What Yellen Should Have Said

The question reporters should be asking now is, what did the Federal Reserve Board’s Open Market Committee do for two days last week?

The statement it issued based on its meeting is a rehash of its last statement, which itself was not worth repeating.  Check the link from The Wall Street Journal, which you can use to compare the two most recent statements (as well as others), and you’ll see that the Fed mailed it in this time.

Yellen

These folks are managing our economy.  The fate of the world is in their hands.  And the best they can do is come up with an update to a previous statement.  No wonder the economy has practically flatlined throughout the current “recovery.”

It’s worth adding, though, that the Fed’s Seinfeld approach of having meetings about nothing may be better for the economy and for the American taxpayer than the previous chair’s pronouncements about Operation Twist and unlimited QE programs.

The latest Fed statement starts with this: “Information received since the Federal Open Market Committee met in January suggests that economic growth has moderated somewhat.”  Really?  What does “has moderated somewhat” mean?  And where is the “information” received from?  NSA wiretaps?  Drones?  Ben Bernanke’s blog?

The Fed did admit that its previous economic growth predictions were a tad too rosy, but that’s not news anymore.  The world’s greatest economists are habitually as wrong about the rate of growth as they are about the cure for our current economic doldrums.

The Fed now predicts that the economy will grow at a rate of only 1.8% to 2% this year, which is down from a forecast of 2.3% to 2.7% in March, which was down from 2.6% to 3% in December.  Of course, the latest Fed estimates may need to be notched down yet again, given that revised estimates for the first quarter show that the economy shrank by 0.7%.

“The Fed has consistently estimated that its near-zero interest rate policy and bond buying would produce faster growth,” The Wall Street Journal reported.  “Yet each year yields disappointment.  Then the Fed uses the reality of slower growth to explain why it needs to continue the policies that haven’t produced faster growth.  The Fed has been in a perpetual policy feedback loop.” 

What the Fed Should Have Said

Of course, the Fed says little, but makes it sound important by, for example, referring to a “central tendency” for annual GDP growth, rather than actual GDP growth.

It’s time for the Fed to take a more honest approach.  Here’s what the Fed could have said:

“The Fed’s mandate is to foster maximum employment and price stability.  As we’ve seen in recent years, it’s ludicrous to think that monetary policy can achieve those goals.

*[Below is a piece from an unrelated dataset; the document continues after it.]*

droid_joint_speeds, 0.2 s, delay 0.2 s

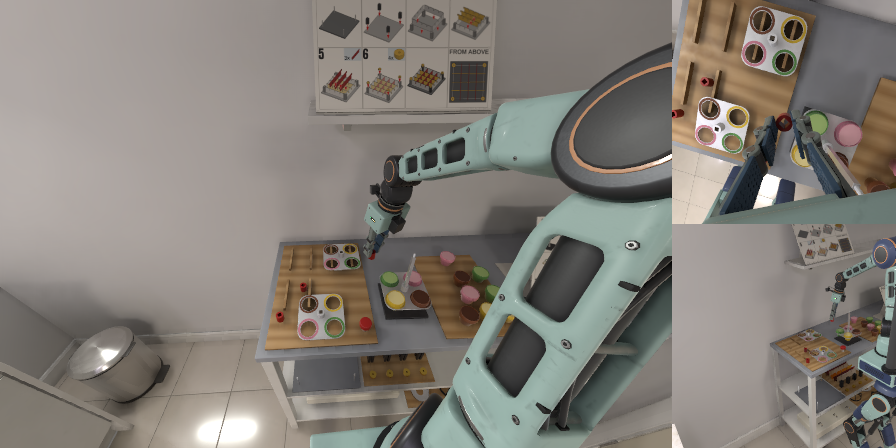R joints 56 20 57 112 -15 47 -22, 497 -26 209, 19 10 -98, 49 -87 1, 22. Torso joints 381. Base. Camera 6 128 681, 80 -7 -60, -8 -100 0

“The Fed is capable of lowering interest rates.  It can artificially boost asset prices.  It can weaken or strengthen the dollar.  But it can’t control employment and its policies in recent years have had precious little impact on price stability.

“It’s the job of President Obama and the U.S. Congress to manage the economy.  It’s a job that they have inappropriately left to the Fed since 2008.

“The Fed doesn’t control federal tax rates.  America still has the highest corporate tax rate in the world.  When American corporations earn money aboard, they are taxed on it by foreign countries and are taxed again if they try to bring that money back to the U.S.  As a result, many companies that were formed in America have been moving their headquarters abroad.

“The Fed doesn’t control legislation, either.  In recent years, American businesses have had to adjust to the Affordable Care Act, the Dodd-Frank Act, the Foreign Account Tax Compliance Act (FATCA) and numerous other new rules.  Congress has frequently been accused of doing nothing.  Yet the previous Congress broke new records with the volume of regulations passed, adding tens of thousands of pages of new regulations to the Federal Register each year.

“In addition, the U.S. Environmental Protection Agency and other bureaucracies have reinterpreted old rules, which will make it more difficult for businesses to expand and could even challenge the reliability of our electric grid.

“The Fed doesn’t control the federal budget or the federal deficit, which exceeds $18 trillion.  That doesn’t include nearly $100 trillion in unfunded liabilities for Social Security and Medicare.

“The Fed doesn’t negotiate trade agreements and cannot, for example, lift the embargo on U.S. oil exports.

“The Fed doesn’t control immigration policy, either.  Each year, the best and brightest students from throughout the world come to the U.S. to earn degrees in business, engineering, information technology and other important subjects.  When they graduate, they’re forced to return home after a short time.  Congress could create more opportunities for entrepreneurial students to stay in the U.S.  President Obama lifted the embargo on Cuba by executive order.  Why can’t he issue an executive order to allow foreign entrepreneurs to establish their businesses in the United States?

“These issues are beyond the scope of what the Fed can do.  We will no longer pretend that easy money policy is enough to restore economic vitality to the U.S. economy.

“Whether or not you agree with the Fed’s actions in recent years, we tried to do our job.  Now it’s up to President Obama and the U.S. Congress to do their job.”